Page:Braddon - La Trace du serpent, 1864, tome II.djvu/412

La bibliothèque libre.
Le texte de cette page a été corrigé et est conforme au fac-similé.
406
LA TRACE

pour son dévouement. Peters est accablé de tristesse à l’idée de se séparer du maître qu’il a tant aimé.

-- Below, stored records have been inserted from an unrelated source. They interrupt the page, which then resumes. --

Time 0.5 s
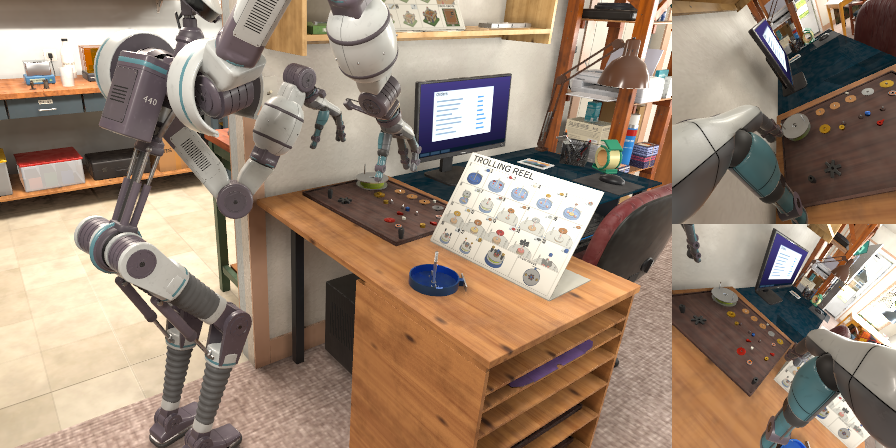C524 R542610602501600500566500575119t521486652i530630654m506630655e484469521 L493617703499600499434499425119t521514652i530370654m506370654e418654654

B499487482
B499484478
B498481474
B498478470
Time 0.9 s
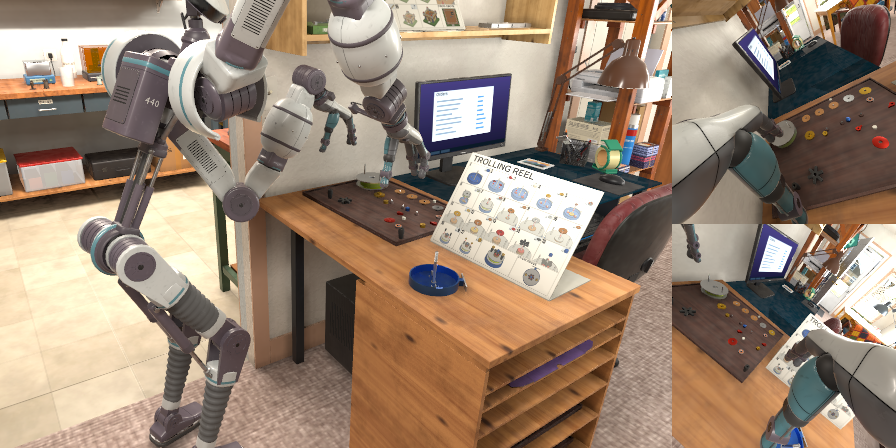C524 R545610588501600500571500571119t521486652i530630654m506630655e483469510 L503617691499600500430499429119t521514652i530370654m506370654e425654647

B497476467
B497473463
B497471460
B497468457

« Je crois, monsieur, dit-il sur ses doigts, que je ferai bien d’épouser Kuppins et de m’adonner tout entier à l’éducation de l’enfant trouvé ; ce sera un grand homme, monsieur, s’il vit, car tout enfant qu’il est son cœur est tout entier à sa profession. Croiriez-vous cela, monsieur, que l’enfant a vociféré trois mortelles heures parce que son père s’était suicidé et l’avait privé du plaisir de le voir pendre ? Voilà ce que j’appelle l’amour du métier, sans crainte de me tromper. »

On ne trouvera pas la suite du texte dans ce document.